My biggest memory of that Saturday in early autumn 1970 was on walking on the terraced Kop and seeing the vast green pitch. My only previous experiences watching professional football were on black and white TV at home. The pitch unsurprisingly was greener that it looked on telly!
I’d seen amateur games, such as my uncle Bernard playing for the Woodcock pub in Farnley. I recall standing behind the goal with my cousins and our Ian as his team took an attacking corner. As the ball came over for Bernie to head goalwards, I shouted “Mick Jones’ wife is called Marjorie, uncle Bernard!”
Bernie missed his header, landed awkwardly and damaged his cartilage, meaning he had to come off the pitch. He was gutted so, in the ambulance on the way to St James’ Hospital, I cheered him up by telling him the spouse names of the Leeds reserve team players.
Anyway, as my dad and I took our place on the Kop, he lifted me onto a stantion, holding tight around my waist so I didn’t fall when the crowd surged forward during the game. As was terrace etiquette at the time.
This etiquette also included people, generally at the top of the stand, urinating where they stood. As a result the sight of urine running down the stand was common place.
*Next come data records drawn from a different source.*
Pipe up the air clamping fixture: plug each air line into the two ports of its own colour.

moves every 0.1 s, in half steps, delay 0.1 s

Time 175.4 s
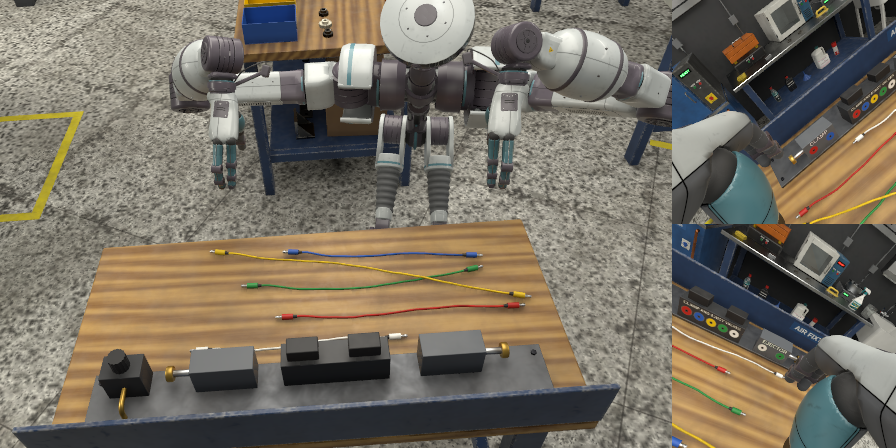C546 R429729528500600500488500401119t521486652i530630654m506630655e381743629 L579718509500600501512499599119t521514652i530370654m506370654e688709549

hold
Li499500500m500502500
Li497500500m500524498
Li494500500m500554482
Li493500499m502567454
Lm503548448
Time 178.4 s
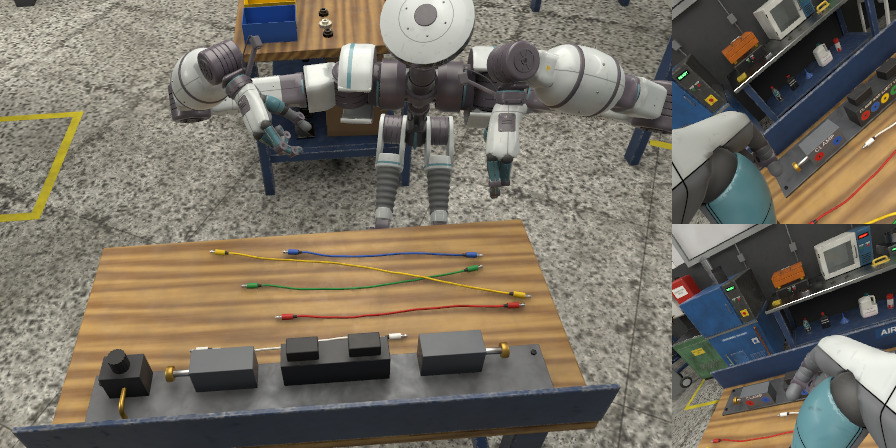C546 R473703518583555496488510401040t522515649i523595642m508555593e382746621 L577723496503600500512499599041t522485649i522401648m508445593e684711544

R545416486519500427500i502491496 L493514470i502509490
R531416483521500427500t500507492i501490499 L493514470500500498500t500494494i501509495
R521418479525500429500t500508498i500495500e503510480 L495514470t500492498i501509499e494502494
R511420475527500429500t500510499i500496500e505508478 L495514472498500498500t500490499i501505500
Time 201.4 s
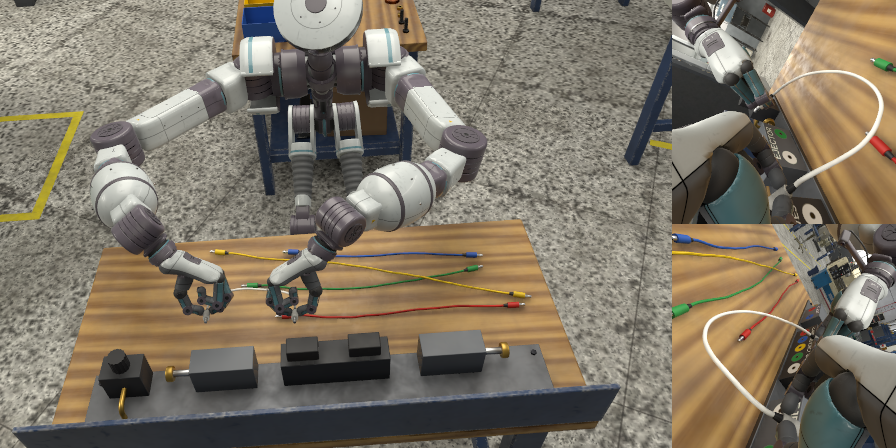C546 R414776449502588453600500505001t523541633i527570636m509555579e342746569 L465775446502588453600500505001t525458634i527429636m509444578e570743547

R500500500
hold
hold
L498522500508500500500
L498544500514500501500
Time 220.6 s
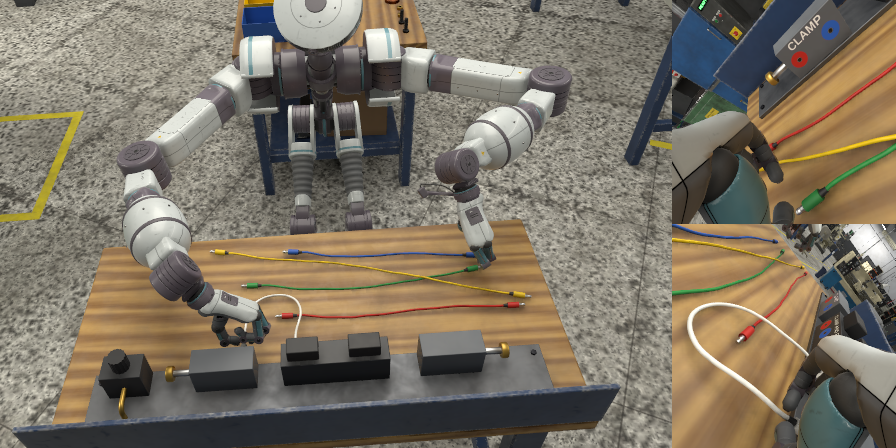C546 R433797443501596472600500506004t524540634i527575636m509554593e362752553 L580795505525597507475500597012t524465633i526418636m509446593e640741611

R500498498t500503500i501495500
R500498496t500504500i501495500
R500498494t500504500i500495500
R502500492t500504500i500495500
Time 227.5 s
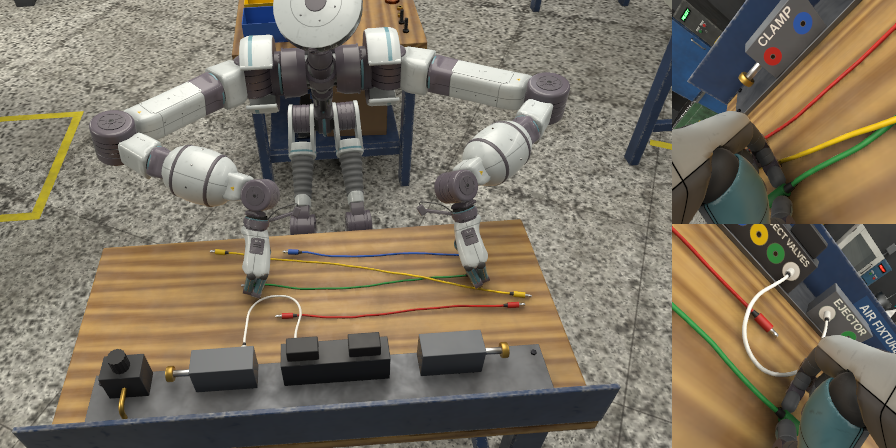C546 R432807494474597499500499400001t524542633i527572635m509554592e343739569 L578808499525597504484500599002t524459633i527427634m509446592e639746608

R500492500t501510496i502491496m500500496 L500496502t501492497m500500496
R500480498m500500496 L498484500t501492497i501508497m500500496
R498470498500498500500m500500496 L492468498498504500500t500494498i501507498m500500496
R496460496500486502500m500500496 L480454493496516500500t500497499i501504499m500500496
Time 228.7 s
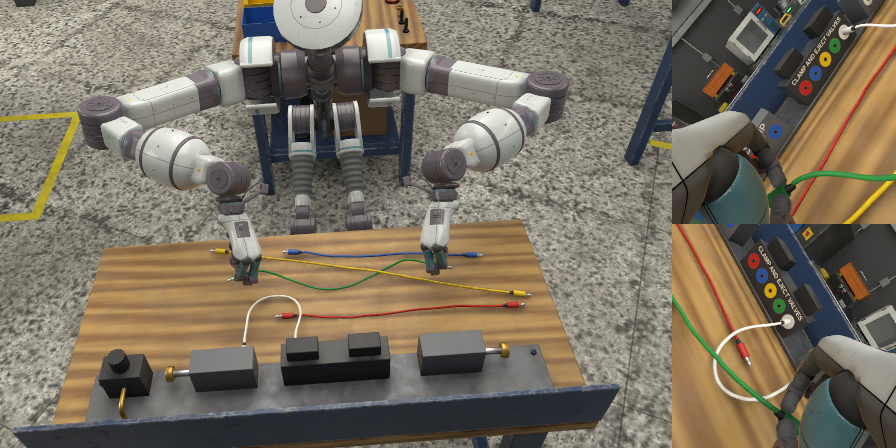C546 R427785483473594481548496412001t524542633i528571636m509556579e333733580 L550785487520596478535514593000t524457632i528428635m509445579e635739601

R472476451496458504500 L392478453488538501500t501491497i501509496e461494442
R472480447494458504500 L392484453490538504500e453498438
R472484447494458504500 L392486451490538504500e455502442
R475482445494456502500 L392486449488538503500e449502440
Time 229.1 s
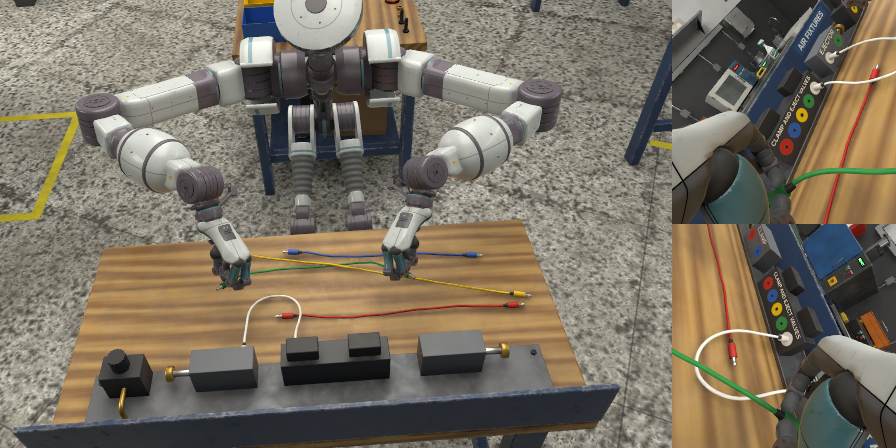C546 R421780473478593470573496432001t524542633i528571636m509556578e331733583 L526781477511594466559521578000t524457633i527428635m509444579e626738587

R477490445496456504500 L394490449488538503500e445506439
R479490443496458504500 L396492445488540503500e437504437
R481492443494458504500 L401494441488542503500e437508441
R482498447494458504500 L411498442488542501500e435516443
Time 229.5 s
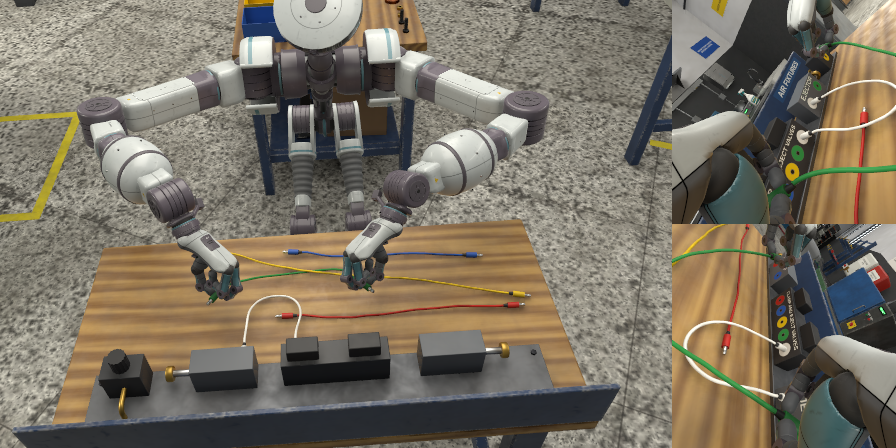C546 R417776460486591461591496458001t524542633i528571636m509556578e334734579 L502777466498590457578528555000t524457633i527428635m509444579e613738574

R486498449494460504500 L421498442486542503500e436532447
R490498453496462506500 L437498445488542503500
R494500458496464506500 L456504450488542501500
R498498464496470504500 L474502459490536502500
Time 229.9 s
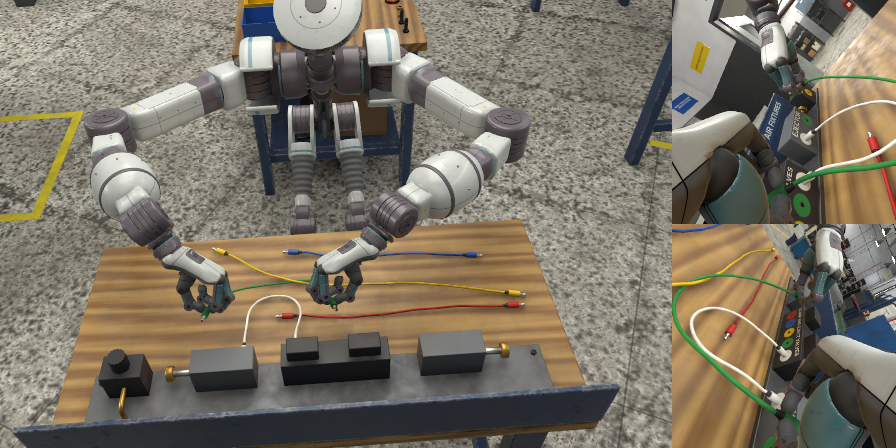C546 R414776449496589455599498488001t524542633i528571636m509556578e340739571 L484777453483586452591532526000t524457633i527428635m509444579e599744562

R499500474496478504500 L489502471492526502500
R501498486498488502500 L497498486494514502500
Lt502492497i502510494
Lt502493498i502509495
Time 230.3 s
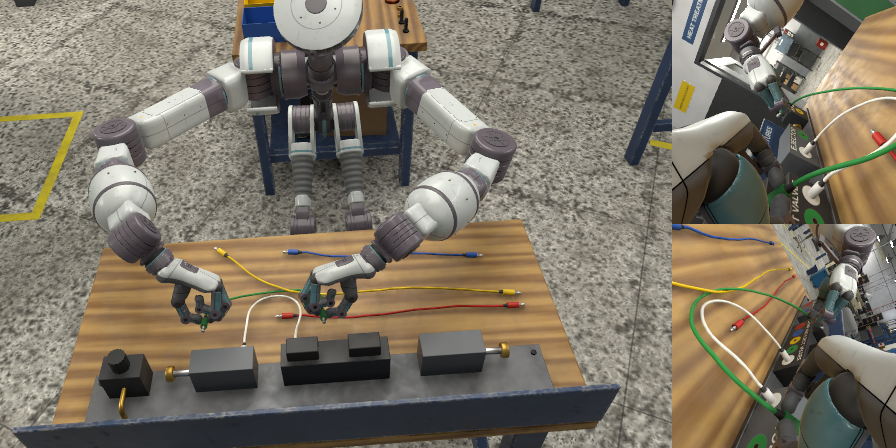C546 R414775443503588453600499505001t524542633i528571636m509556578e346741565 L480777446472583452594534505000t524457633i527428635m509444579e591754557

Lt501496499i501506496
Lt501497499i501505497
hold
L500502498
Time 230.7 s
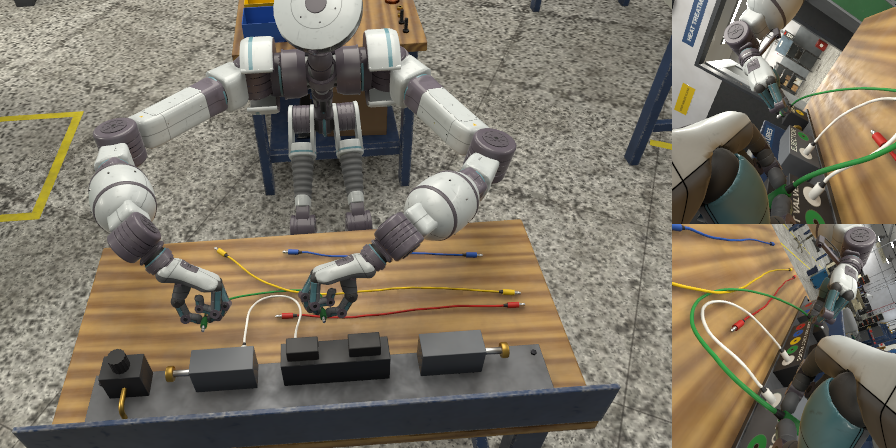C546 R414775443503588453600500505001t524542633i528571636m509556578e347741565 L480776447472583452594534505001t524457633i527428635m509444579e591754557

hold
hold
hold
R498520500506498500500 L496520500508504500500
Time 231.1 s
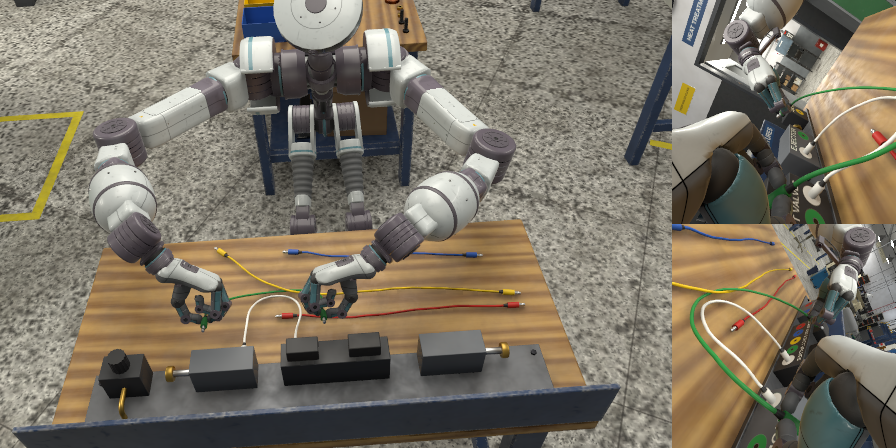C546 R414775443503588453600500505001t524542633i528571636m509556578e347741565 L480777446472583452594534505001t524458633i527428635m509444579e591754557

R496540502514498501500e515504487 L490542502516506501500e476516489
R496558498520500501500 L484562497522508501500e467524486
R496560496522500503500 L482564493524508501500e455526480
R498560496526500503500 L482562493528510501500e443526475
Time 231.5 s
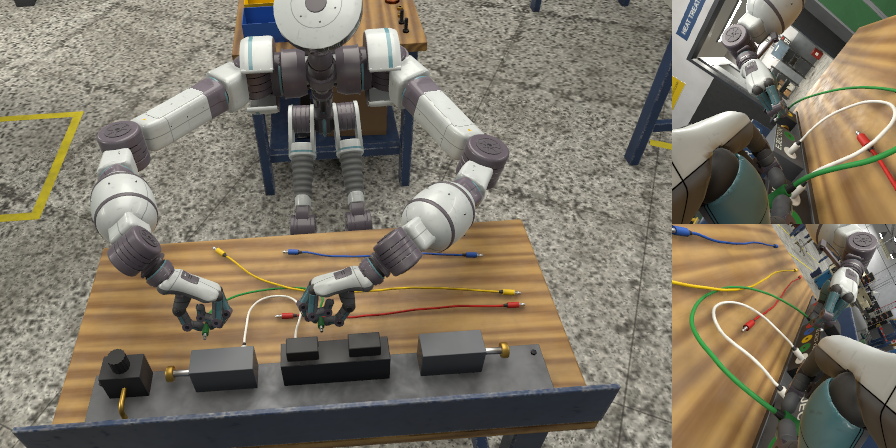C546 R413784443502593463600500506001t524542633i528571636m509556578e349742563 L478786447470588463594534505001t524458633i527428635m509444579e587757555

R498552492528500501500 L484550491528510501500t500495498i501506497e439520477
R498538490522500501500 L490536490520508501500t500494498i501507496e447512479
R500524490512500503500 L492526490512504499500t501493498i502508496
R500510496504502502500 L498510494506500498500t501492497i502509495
The combined aroma of Tetley beer and urine aren’t something that Chanel or Yves St Laurent smell testers will deem worth marketing. However, to a football fan at Elland Road in the 1970’s it was a heady accompaniment to a Clarke goal, a Bremner tackle, Joe Jordan losing a tooth or Duncan McKenzie jumping a mini.
A view from the Elland Road Kop circa 1970
The game itself on that grey Saturday afternoon was unremarkable. Leeds won thanks to a first half Johnny Giles penalty, which he scored shortly after Gary Sprake had saved one from Southampton’s Ron Davies.
Unremarkable it may have been. However, on the day the world mourned Hendrix’s passing, fans swarmed to an inaugural Glastonbury and Mary Tyler Moore hit American TV screens, a 7 year old boy in Leeds had a day that, 46 years later, is indelibly inked onto the good times section on the tapestry of his life.